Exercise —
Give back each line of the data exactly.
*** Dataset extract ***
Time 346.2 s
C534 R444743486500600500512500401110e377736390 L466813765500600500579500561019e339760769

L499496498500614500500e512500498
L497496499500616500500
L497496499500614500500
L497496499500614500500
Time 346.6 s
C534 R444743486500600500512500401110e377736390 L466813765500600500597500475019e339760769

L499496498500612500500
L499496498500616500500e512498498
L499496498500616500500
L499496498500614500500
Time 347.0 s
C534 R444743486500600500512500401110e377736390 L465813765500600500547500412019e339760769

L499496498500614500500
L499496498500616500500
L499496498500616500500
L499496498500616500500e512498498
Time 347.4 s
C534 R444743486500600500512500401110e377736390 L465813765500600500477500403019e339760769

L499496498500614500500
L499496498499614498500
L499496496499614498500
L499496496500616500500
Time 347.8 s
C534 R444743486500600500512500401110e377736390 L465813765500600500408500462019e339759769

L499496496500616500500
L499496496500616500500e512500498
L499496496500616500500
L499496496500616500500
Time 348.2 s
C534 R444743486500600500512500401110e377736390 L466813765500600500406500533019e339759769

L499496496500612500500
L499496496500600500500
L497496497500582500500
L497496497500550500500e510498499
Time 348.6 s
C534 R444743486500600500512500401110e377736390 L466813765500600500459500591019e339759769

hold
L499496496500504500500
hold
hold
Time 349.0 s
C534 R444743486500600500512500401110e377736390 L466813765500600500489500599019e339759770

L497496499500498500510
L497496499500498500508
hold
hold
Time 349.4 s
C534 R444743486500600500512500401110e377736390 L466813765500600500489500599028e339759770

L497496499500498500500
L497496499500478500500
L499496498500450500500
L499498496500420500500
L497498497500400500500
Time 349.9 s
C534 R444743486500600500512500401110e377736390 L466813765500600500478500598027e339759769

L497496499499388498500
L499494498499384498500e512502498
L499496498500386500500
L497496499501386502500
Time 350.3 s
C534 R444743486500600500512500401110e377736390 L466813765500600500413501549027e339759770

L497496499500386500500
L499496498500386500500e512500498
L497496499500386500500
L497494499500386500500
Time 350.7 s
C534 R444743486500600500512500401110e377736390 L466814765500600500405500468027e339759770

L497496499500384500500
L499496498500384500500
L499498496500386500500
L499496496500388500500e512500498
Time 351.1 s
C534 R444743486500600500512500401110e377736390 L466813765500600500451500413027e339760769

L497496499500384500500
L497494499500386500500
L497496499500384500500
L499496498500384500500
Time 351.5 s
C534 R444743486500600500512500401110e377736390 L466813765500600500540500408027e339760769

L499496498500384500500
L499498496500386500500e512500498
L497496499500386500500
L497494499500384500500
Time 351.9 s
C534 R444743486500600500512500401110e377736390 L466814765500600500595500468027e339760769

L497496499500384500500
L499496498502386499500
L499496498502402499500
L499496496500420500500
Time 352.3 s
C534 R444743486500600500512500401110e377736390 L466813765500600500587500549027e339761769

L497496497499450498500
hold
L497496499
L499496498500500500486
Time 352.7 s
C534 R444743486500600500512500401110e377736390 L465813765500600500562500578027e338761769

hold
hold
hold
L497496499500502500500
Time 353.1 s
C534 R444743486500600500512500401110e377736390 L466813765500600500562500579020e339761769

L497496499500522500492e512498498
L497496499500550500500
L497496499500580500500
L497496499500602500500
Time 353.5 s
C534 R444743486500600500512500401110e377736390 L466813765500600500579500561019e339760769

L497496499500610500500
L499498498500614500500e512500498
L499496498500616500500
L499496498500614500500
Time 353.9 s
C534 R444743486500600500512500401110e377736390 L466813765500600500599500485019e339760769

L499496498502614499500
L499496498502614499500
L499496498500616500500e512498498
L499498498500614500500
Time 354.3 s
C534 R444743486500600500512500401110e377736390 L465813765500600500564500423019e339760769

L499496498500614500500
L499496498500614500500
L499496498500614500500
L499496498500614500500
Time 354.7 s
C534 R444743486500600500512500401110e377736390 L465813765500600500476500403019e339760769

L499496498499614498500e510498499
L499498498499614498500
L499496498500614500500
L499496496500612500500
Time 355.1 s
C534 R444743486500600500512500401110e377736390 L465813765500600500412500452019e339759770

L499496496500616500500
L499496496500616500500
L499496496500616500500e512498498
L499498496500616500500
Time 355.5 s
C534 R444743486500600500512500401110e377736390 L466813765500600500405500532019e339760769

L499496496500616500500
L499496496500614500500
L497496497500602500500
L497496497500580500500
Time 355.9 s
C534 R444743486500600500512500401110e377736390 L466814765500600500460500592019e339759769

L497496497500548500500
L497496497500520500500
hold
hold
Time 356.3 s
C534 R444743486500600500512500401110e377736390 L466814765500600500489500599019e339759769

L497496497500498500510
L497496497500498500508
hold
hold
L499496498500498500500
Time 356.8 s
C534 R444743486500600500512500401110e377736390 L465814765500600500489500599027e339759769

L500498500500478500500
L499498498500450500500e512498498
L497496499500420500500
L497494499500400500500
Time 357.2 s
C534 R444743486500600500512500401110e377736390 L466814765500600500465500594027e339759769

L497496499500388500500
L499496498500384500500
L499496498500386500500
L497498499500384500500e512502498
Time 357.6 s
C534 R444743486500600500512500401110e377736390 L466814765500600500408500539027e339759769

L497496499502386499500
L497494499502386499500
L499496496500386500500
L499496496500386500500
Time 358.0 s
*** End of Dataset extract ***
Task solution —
Time 346.2 s
C534 R444743486500600500512500401110e377736390 L466813765500600500579500561019e339760769

L499496498500614500500e512500498
L497496499500616500500
L497496499500614500500
L497496499500614500500
Time 346.6 s
C534 R444743486500600500512500401110e377736390 L466813765500600500597500475019e339760769

L499496498500612500500
L499496498500616500500e512498498
L499496498500616500500
L499496498500614500500
Time 347.0 s
C534 R444743486500600500512500401110e377736390 L465813765500600500547500412019e339760769

L499496498500614500500
L499496498500616500500
L499496498500616500500
L499496498500616500500e512498498
Time 347.4 s
C534 R444743486500600500512500401110e377736390 L465813765500600500477500403019e339760769

L499496498500614500500
L499496498499614498500
L499496496499614498500
L499496496500616500500
Time 347.8 s
C534 R444743486500600500512500401110e377736390 L465813765500600500408500462019e339759769

L499496496500616500500
L499496496500616500500e512500498
L499496496500616500500
L499496496500616500500
Time 348.2 s
C534 R444743486500600500512500401110e377736390 L466813765500600500406500533019e339759769

L499496496500612500500
L499496496500600500500
L497496497500582500500
L497496497500550500500e510498499
Time 348.6 s
C534 R444743486500600500512500401110e377736390 L466813765500600500459500591019e339759769

hold
L499496496500504500500
hold
hold
Time 349.0 s
C534 R444743486500600500512500401110e377736390 L466813765500600500489500599019e339759770

L497496499500498500510
L497496499500498500508
hold
hold
Time 349.4 s
C534 R444743486500600500512500401110e377736390 L466813765500600500489500599028e339759770

L497496499500498500500
L497496499500478500500
L499496498500450500500
L499498496500420500500
L497498497500400500500
Time 349.9 s
C534 R444743486500600500512500401110e377736390 L466813765500600500478500598027e339759769

L497496499499388498500
L499494498499384498500e512502498
L499496498500386500500
L497496499501386502500
Time 350.3 s
C534 R444743486500600500512500401110e377736390 L466813765500600500413501549027e339759770

L497496499500386500500
L499496498500386500500e512500498
L497496499500386500500
L497494499500386500500
Time 350.7 s
C534 R444743486500600500512500401110e377736390 L466814765500600500405500468027e339759770

L497496499500384500500
L499496498500384500500
L499498496500386500500
L499496496500388500500e512500498
Time 351.1 s
C534 R444743486500600500512500401110e377736390 L466813765500600500451500413027e339760769

L497496499500384500500
L497494499500386500500
L497496499500384500500
L499496498500384500500
Time 351.5 s
C534 R444743486500600500512500401110e377736390 L466813765500600500540500408027e339760769

L499496498500384500500
L499498496500386500500e512500498
L497496499500386500500
L497494499500384500500
Time 351.9 s
C534 R444743486500600500512500401110e377736390 L466814765500600500595500468027e339760769

L497496499500384500500
L499496498502386499500
L499496498502402499500
L499496496500420500500
Time 352.3 s
C534 R444743486500600500512500401110e377736390 L466813765500600500587500549027e339761769

L497496497499450498500
hold
L497496499
L499496498500500500486
Time 352.7 s
C534 R444743486500600500512500401110e377736390 L465813765500600500562500578027e338761769

hold
hold
hold
L497496499500502500500
Time 353.1 s
C534 R444743486500600500512500401110e377736390 L466813765500600500562500579020e339761769

L497496499500522500492e512498498
L497496499500550500500
L497496499500580500500
L497496499500602500500
Time 353.5 s
C534 R444743486500600500512500401110e377736390 L466813765500600500579500561019e339760769

L497496499500610500500
L499498498500614500500e512500498
L499496498500616500500
L499496498500614500500
Time 353.9 s
C534 R444743486500600500512500401110e377736390 L466813765500600500599500485019e339760769

L499496498502614499500
L499496498502614499500
L499496498500616500500e512498498
L499498498500614500500
Time 354.3 s
C534 R444743486500600500512500401110e377736390 L465813765500600500564500423019e339760769

L499496498500614500500
L499496498500614500500
L499496498500614500500
L499496498500614500500
Time 354.7 s
C534 R444743486500600500512500401110e377736390 L465813765500600500476500403019e339760769

L499496498499614498500e510498499
L499498498499614498500
L499496498500614500500
L499496496500612500500
Time 355.1 s
C534 R444743486500600500512500401110e377736390 L465813765500600500412500452019e339759770

L499496496500616500500
L499496496500616500500
L499496496500616500500e512498498
L499498496500616500500
Time 355.5 s
C534 R444743486500600500512500401110e377736390 L466813765500600500405500532019e339760769

L499496496500616500500
L499496496500614500500
L497496497500602500500
L497496497500580500500
Time 355.9 s
C534 R444743486500600500512500401110e377736390 L466814765500600500460500592019e339759769

L497496497500548500500
L497496497500520500500
hold
hold
Time 356.3 s
C534 R444743486500600500512500401110e377736390 L466814765500600500489500599019e339759769

L497496497500498500510
L497496497500498500508
hold
hold
L499496498500498500500
Time 356.8 s
C534 R444743486500600500512500401110e377736390 L465814765500600500489500599027e339759769

L500498500500478500500
L499498498500450500500e512498498
L497496499500420500500
L497494499500400500500
Time 357.2 s
C534 R444743486500600500512500401110e377736390 L466814765500600500465500594027e339759769

L497496499500388500500
L499496498500384500500
L499496498500386500500
L497498499500384500500e512502498
Time 357.6 s
C534 R444743486500600500512500401110e377736390 L466814765500600500408500539027e339759769

L497496499502386499500
L497494499502386499500
L499496496500386500500
L499496496500386500500
Time 358.0 s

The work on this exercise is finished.